Bonner, T.C.J.:
1 This is an appeal from an assessment of income tax for the Appellant's 1994 taxation year. At issue is the extent of the deduction under subsection 118.2(1) and, in particular, the amount of the medical expense paid by the Appellant within the meaning of paragraph 118.2(2)(g) of the Income Tax Act. The Appellant used his car to drive from Outlook, Saskatchewan to Calgary for medical treatment, a trip which he had to make very frequently. Driving was the only practical choice. The total distance driven for that purpose during the year was 33,399 kilometers. The Appellant calculated his cost at the rate of 25 cents per kilometer. The Assessor allowed a deduction at the rate of five cents a kilometer times a somewhat shorter distance which the Appellant had claimed as a result of an error in addition. The National Revenue Department applied an administrative policy which limited claims unsupported by vouchers or receipts to five cents a kilometer. The “B” figure in the subsection 118.2(1) formula is the “total of the individual's medical expenses that are proven by filing receipts therefor...”.
2 The Appellant's claim rests on paragraph 2(g) and subsection 4 because the expenses in question were not paid to a person engaged in the business of providing transportation services. It appears to have been common ground that such a person was not readily available and that the Appellant did make use of his vehicle for a purpose described in paragraph 2(g). The Appellant is therefore deemed by subsection 4 to have paid to such a person in respect of the operation of the Appellant's vehicle “such amount as is reasonable in the circumstances.”

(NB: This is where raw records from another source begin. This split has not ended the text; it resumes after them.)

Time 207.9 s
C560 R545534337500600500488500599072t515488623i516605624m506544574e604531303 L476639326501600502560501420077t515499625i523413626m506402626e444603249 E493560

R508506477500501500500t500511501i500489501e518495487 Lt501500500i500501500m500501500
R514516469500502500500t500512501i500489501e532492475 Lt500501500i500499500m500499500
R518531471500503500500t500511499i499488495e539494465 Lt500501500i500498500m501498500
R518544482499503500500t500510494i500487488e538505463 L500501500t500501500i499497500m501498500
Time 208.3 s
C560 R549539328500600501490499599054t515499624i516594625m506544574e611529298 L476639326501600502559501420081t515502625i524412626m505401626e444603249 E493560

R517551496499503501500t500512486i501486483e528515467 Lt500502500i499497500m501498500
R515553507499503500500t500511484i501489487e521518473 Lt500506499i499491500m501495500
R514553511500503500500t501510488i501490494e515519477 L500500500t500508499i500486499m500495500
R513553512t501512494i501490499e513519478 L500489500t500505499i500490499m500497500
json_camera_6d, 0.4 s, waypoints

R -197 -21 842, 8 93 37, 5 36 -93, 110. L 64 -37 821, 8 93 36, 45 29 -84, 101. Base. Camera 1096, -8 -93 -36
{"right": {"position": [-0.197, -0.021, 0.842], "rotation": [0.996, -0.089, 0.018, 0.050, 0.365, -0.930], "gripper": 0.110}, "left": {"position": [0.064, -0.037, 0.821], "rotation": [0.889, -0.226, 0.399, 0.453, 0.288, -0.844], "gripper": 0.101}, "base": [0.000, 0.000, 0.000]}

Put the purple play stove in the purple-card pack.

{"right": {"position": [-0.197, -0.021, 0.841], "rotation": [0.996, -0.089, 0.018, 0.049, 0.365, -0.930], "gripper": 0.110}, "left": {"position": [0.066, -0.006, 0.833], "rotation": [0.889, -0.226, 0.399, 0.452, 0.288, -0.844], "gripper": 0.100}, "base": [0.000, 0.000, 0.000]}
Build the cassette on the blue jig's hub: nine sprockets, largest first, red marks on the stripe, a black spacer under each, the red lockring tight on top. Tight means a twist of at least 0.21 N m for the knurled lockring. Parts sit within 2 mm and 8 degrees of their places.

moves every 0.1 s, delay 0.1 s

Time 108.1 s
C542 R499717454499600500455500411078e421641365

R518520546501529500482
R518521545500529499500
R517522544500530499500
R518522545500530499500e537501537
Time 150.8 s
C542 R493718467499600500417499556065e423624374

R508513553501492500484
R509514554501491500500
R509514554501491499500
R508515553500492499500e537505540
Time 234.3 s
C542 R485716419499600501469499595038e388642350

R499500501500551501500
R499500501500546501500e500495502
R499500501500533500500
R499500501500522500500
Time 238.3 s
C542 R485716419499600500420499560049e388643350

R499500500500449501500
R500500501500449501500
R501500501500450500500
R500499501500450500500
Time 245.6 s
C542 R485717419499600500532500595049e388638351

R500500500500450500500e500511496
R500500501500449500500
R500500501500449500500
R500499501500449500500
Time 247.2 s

3 It was argued by the Respondent that the Appellant was not entitled to more than the five cents a kilometer which the Minister allowed because of his failure to produce receipts. That argument is ludicrous. A deemed payment is one which the law considers to have been made even though it has not in fact been made. A taxpayer can hardly be expected to produce a receipt for a payment which has not in fact been made. I can imagine what would happen to a taxpayer who was foolish enough to cook up a receipt for a deemed payment. But we will leave that little bit of speculation to one side. Clearly, the specific provision in subsection 4 overrides the general requirement in subsection 1 of proof by the filing of receipts.
4 In my view, the lower limit of an amount, reasonable in the circumstances, which is deemed to have been paid to a person engaged in the business of providing transportation services is the cost of the operation of the vehicle. On the basis of the Appellant's general description of his actual costs, I am satisfied that the cost was not less than 25 cents a kilometer. I observe that the testimony of Mrs. Tangedal, the Appeals Assessor, indicated that during the period in question, the Department of National Revenue paid its employees about 30 cents a kilometer for the use of their automobiles in the discharged of their duties. Although not in any way determinative of reasonableness, the rate paid by the Revenue Department to its own employees can usefully be contrasted with the five cents a kilometer which the Assessor selected as the maximum reasonable amount to be allowed in respect of the use by the Appellant of his vehicle.
5 The appeal will be allowed and the assessment referred back to the Minister of National Revenue for reconsideration and reassessment on the basis that the paragraph 118.2(2(g) figure is 25 cents per kilometer times 33,399 kilometers.
6 The Appellant shall have his costs to be taxed, but I direct that in lieu of the portion of the taxed costs allowed for preparing for hearing and for the conduct of the hearing, the fees shall be $400 and $600, that is to say, two times the amounts laid down in paragraphs “b” and “c” of section 11 if the Rules. This direction is intended to provide additional compensation to the Appellant who was forced to proceed with a hearing in order to defeat an assessment which should never have been made in the first place, particularly in light of the earlier decisions of this court on the point.